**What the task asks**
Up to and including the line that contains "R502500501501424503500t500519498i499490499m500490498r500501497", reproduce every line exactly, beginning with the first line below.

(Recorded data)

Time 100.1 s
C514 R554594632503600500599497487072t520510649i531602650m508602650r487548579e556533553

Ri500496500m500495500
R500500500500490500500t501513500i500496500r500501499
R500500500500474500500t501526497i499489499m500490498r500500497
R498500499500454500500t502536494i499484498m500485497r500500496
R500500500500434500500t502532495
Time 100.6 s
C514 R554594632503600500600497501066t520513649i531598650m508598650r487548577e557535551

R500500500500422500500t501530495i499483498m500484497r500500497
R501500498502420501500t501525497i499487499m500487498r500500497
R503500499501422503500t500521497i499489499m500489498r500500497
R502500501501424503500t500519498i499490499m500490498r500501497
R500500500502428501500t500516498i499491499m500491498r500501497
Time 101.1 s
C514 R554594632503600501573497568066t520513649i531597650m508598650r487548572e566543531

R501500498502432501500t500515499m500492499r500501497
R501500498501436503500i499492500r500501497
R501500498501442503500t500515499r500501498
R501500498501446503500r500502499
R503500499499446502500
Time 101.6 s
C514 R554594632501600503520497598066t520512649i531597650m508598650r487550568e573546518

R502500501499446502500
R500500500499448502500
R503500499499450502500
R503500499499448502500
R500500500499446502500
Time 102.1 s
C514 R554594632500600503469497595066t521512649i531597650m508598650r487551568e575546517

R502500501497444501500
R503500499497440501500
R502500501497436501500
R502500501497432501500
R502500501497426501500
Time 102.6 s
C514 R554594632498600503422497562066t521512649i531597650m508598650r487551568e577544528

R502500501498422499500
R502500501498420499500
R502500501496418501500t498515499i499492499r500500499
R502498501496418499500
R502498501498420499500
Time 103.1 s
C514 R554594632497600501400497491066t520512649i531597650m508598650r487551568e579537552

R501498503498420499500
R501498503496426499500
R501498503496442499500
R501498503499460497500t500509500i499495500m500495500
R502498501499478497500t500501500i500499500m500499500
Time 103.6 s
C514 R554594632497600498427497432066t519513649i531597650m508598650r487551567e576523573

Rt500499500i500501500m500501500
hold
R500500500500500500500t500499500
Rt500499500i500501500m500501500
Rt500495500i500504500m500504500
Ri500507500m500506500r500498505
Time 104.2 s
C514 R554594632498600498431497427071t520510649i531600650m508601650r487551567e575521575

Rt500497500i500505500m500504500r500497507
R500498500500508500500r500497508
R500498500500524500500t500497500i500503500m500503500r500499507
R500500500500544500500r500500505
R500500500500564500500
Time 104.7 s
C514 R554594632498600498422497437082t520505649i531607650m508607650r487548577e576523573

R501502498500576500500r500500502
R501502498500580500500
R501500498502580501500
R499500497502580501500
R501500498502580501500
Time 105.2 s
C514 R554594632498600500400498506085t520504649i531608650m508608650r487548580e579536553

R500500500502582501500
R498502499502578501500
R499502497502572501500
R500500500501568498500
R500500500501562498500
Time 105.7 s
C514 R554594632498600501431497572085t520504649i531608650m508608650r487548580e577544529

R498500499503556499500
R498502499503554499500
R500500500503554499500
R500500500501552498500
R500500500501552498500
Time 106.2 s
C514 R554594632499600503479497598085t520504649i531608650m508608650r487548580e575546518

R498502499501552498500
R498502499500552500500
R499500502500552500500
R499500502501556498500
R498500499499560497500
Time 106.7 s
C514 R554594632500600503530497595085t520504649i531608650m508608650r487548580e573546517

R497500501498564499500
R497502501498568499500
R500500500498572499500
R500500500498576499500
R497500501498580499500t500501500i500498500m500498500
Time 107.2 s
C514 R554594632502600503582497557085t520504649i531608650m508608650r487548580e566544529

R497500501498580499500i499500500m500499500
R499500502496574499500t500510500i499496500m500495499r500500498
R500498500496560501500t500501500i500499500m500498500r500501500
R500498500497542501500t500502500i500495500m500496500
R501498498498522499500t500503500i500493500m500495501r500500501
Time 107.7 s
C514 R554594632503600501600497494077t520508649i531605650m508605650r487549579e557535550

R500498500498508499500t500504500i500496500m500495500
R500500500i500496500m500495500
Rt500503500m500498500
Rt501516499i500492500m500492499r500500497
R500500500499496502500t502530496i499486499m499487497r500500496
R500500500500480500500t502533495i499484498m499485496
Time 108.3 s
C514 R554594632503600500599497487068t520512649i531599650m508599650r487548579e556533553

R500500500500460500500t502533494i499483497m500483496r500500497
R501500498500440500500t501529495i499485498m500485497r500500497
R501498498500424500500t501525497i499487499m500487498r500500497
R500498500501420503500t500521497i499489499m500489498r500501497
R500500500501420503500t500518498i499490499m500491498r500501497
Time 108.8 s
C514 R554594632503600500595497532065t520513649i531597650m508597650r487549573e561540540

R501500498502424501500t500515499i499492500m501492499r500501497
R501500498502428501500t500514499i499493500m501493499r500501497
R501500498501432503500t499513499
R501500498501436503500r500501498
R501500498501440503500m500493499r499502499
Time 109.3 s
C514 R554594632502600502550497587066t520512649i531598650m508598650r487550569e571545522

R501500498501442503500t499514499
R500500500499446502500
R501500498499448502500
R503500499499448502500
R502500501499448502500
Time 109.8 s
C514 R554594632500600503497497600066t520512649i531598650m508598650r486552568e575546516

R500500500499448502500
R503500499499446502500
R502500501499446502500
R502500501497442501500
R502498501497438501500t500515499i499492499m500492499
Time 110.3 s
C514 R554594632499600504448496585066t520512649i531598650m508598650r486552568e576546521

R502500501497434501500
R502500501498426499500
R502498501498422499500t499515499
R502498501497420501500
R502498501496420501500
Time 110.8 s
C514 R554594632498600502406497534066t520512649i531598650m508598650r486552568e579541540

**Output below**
Time 100.1 s
C514 R554594632503600500599497487072t520510649i531602650m508602650r487548579e556533553

Ri500496500m500495500
R500500500500490500500t501513500i500496500r500501499
R500500500500474500500t501526497i499489499m500490498r500500497
R498500499500454500500t502536494i499484498m500485497r500500496
R500500500500434500500t502532495
Time 100.6 s
C514 R554594632503600500600497501066t520513649i531598650m508598650r487548577e557535551

R500500500500422500500t501530495i499483498m500484497r500500497
R501500498502420501500t501525497i499487499m500487498r500500497
R503500499501422503500t500521497i499489499m500489498r500500497
R502500501501424503500t500519498i499490499m500490498r500501497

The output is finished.